India has shut down access to Telegram within its borders this morning, sources confirm, after the encrypted messaging app was allegedly used to leak questions for national civil service exams. The move has sent shockwaves through the security establishment in the UK, where the same encryption technology is at the heart of a long-running standoff between Downing Street and Silicon Valley.
Documents obtained from the Indian Ministry of Home Affairs reveal that the ban was enacted under Section 69A of the Information Technology Act, a sweeping power that allows the government to block any service deemed a threat to public order. The trigger was a coordinated leak of exam papers via Telegram channels, affecting over a million applicants and sparking protests in Delhi and Mumbai.
But the implications stretch far beyond India’s borders. Telegram’s end-to-end encryption, the same technology that powers WhatsApp and Signal, has been a persistent headache for British law enforcement. In the UK, the Online Safety Bill currently making its way through Parliament proposes giving Ofcom the power to force messaging platforms to scan for child abuse content, effectively breaking encryption. Critics warned this could lead to a similar ban.
“What happens in India doesn’t stay in India anymore,” a former GCHQ analyst told me, speaking on condition of anonymity. “If the Indian government can pull the plug on an encrypted service over exam leaks, what’s to stop a future British government doing the same for something less dramatic? The precedent is dangerous.”
Telegram, founded by Russian exile Pavel Durov, has positioned itself as the last bastion of uncensored communication. Its response to the Indian ban was defiant: a statement decrying the move as “an attack on the fundamental right to privacy.” But the company faces a grim reality. India is its largest market, with over 100 million users. Losing that user base is a financial disaster, but complying with the government’s demands, including handing over decryption keys, would betray its core promise.
Behind the scenes, the pressure is mounting. Sources inside Telegram’s Dubai headquarters confirm that Indian authorities have issued a non-negotiable ultimatum: hand over the data necessary to identify the leakers, or face permanent disconnection. The clock is ticking.

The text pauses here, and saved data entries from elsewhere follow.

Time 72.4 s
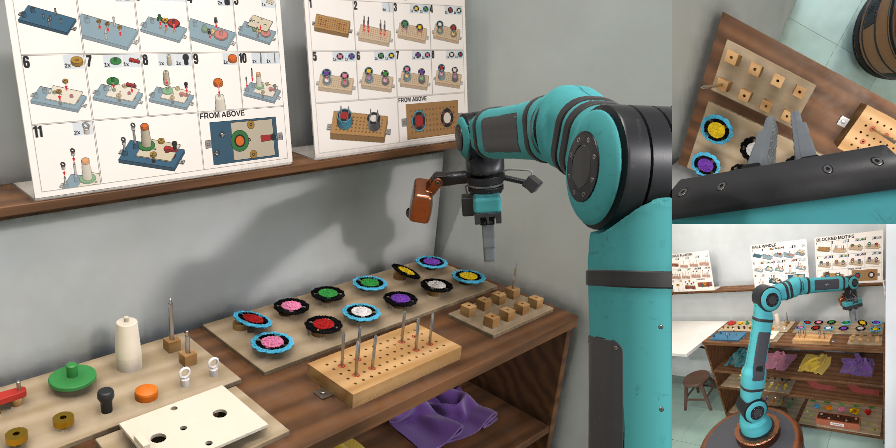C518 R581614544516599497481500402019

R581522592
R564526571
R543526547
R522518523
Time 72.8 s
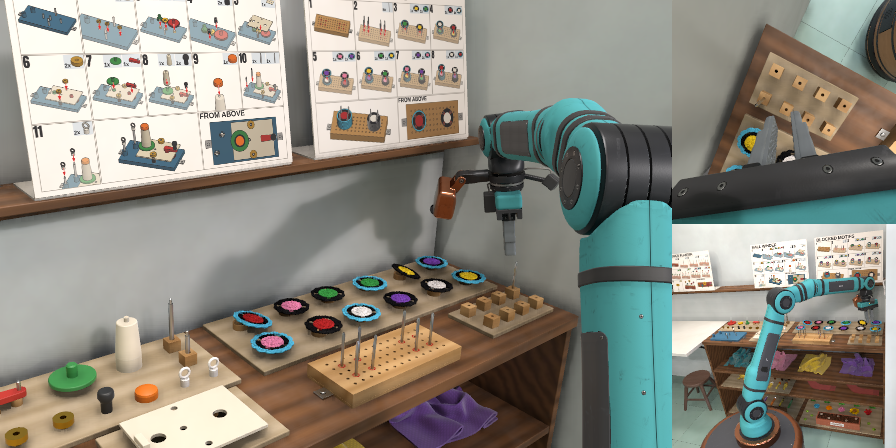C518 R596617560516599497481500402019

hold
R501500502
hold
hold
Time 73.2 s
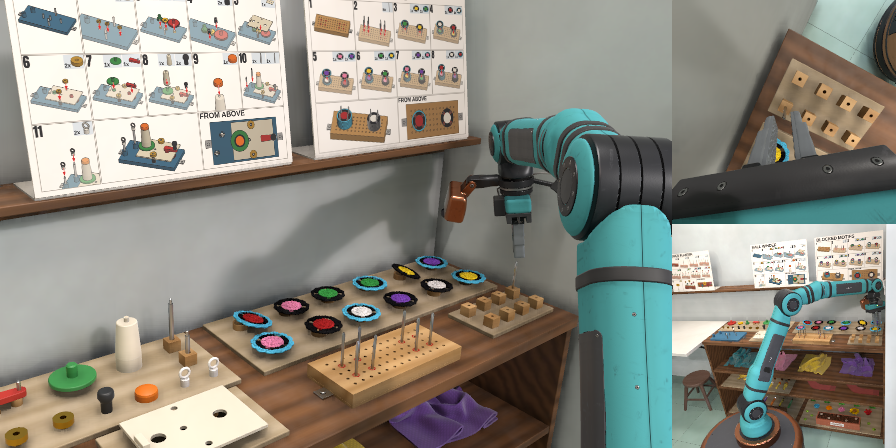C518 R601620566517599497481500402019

British ministers are watching closely. The Home Office declined to comment on the specifics of the Indian ban, but a spokesperson reiterated the government’s position that “encryption cannot be used as a shield for criminality.” Privacy campaigners, however, see the writing on the wall. “This is exactly the slippery slope we’ve warned about,” said Silkie Carlo of Big Brother Watch. “The UK’s Online Safety Bill provides the legislative toolkit for a similar shutdown. Once the infrastructure is in place, it’s only a matter of time before it’s used.”

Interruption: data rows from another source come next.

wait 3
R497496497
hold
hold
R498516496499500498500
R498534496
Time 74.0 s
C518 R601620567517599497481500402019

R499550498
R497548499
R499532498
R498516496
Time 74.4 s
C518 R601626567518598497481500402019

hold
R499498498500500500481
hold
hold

The fallout from India’s action is already reverberating across the tech world. WhatsApp, facing its own legal battles over encryption in Brazil and Germany, has issued a rare joint statement with Signal condemning the ban as a “dangerous overreach.” But talk is cheap. The real question is whether Telegram can survive a blow from the world’s second-largest internet market, and what that means for the rest of us.

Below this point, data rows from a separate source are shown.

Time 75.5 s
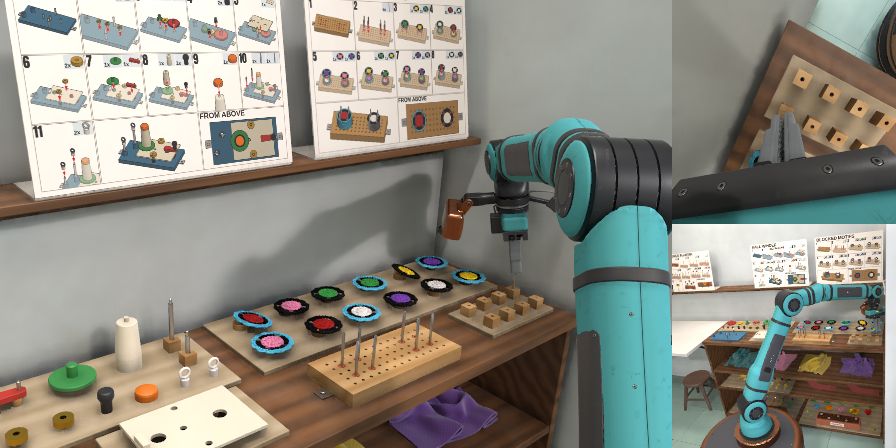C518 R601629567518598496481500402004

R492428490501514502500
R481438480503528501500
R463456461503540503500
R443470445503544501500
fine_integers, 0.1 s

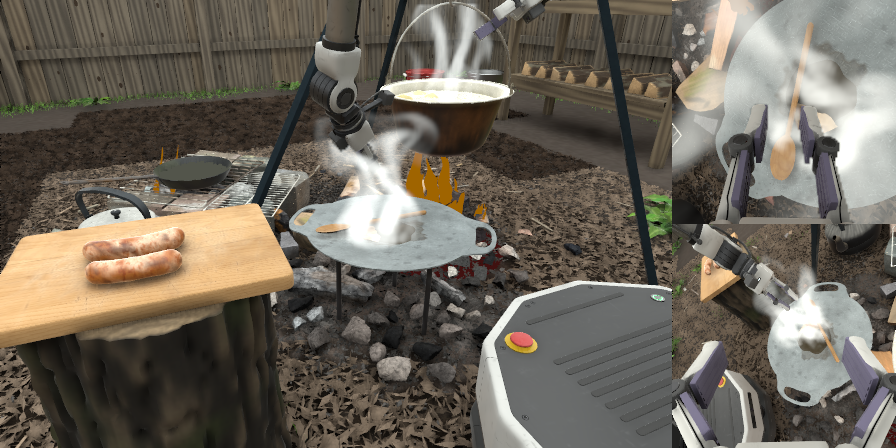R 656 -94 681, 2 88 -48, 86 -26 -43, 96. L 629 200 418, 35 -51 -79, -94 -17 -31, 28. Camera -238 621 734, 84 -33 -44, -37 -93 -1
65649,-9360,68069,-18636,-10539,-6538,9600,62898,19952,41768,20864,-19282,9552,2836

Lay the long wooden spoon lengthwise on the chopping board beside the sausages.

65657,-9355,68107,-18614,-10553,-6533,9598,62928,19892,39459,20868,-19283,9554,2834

Follow the money. Telegram has been burning through cash, relying on Durov’s personal fortune and a token sale to stay afloat. Losing India, where it had started rolling out paid premium accounts, could be fatal. Insiders whisper that a sell-off to a larger tech firm might be on the cards, a move that would mark the end of the encrypted messaging dream.
For now, the ban stands. Students in India are scrambling for alternatives, while the rest of the world watches. The encryption debate is no longer theoretical. It has a body count, or at least, a wrecked exam system. And the suits in London are taking notes.